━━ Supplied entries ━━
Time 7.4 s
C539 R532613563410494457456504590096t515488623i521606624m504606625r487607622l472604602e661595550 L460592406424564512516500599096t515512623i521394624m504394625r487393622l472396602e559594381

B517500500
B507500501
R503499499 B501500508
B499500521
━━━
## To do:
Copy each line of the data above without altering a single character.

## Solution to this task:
Time 7.4 s
C539 R532613563410494457456504590096t515488623i521606624m504606625r487607622l472604602e661595550 L460592406424564512516500599096t515512623i521394624m504394625r487393622l472396602e559594381

B517500500
B507500501
R503499499 B501500508
B499500521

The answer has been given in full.